Melangkah santailah Fawnia dengan kedua tangan bersembunyi di kantung jas putih kebanggaannya. Sesekali tersenyum, menyapa pasien dan orang-orang rumah sakit.
Niatnya sih dia ingin ke taman belakang rumah sakit. Caitlyn, si pemilik rumah sakit ANESKA membangun air mancur mini di taman belakang. Suara airnya yang terus mengalir menjadi alunan musik indah. Cukup bisa membuatnya tenang.
Biasanya dia suka duduk di kursi kayu dekat air mancur itu. Namun, langkah Fawnia terhenti di penghujung lantai sebelum masuk ke area rumputan taman. Matanya memandang lurus pada seorang pria. Satu tangan Pria itu di pakaikan arm sling. Pria itu duduk santai di kursi kayu dekat air mancur—tempat favoritnya Fawnia.
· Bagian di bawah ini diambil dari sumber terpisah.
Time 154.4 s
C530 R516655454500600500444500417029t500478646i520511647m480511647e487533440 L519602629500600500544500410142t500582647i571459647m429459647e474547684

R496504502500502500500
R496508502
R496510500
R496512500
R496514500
Cukup lama Fawnia berdiri di sana. Diam memandang punggung Marva yang membelakanginya. Pria itu sesekali memandangi tangannya yang di gendong, lalu menatap lurus ke depan menikmati angin sore.
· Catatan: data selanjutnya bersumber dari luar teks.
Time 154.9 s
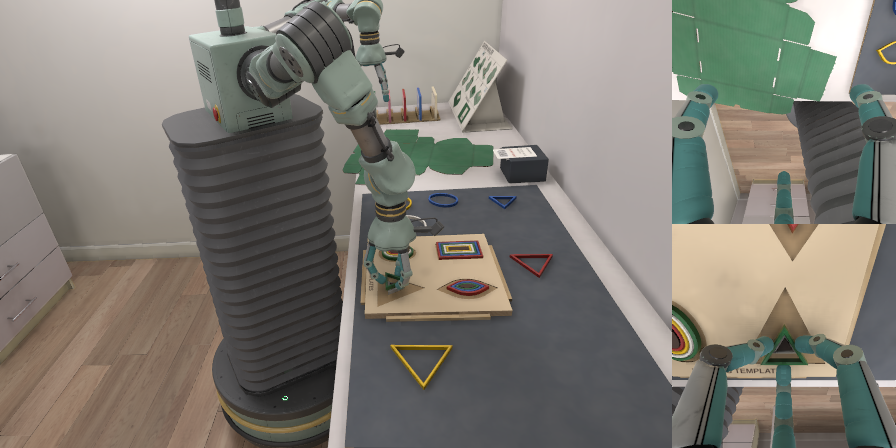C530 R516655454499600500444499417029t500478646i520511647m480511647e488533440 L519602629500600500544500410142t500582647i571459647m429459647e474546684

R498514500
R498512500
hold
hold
Fawnia masih di sana. Dia diam berpikir. Ingin rasanya menghampiri Marva di sana, tapi di sisi lain otaknya mengatakan hal sebaliknya. Setelah beberapa menit, barulah dia bertekad untuk melangkah tegap menghampiri pria itu. Fawnia wujudkan apa yang di inginkan oleh hatinya. Tanpa menyapa atau permisi, Fawnia langsung menjatuhkan bokongnya tepat di samping Marva.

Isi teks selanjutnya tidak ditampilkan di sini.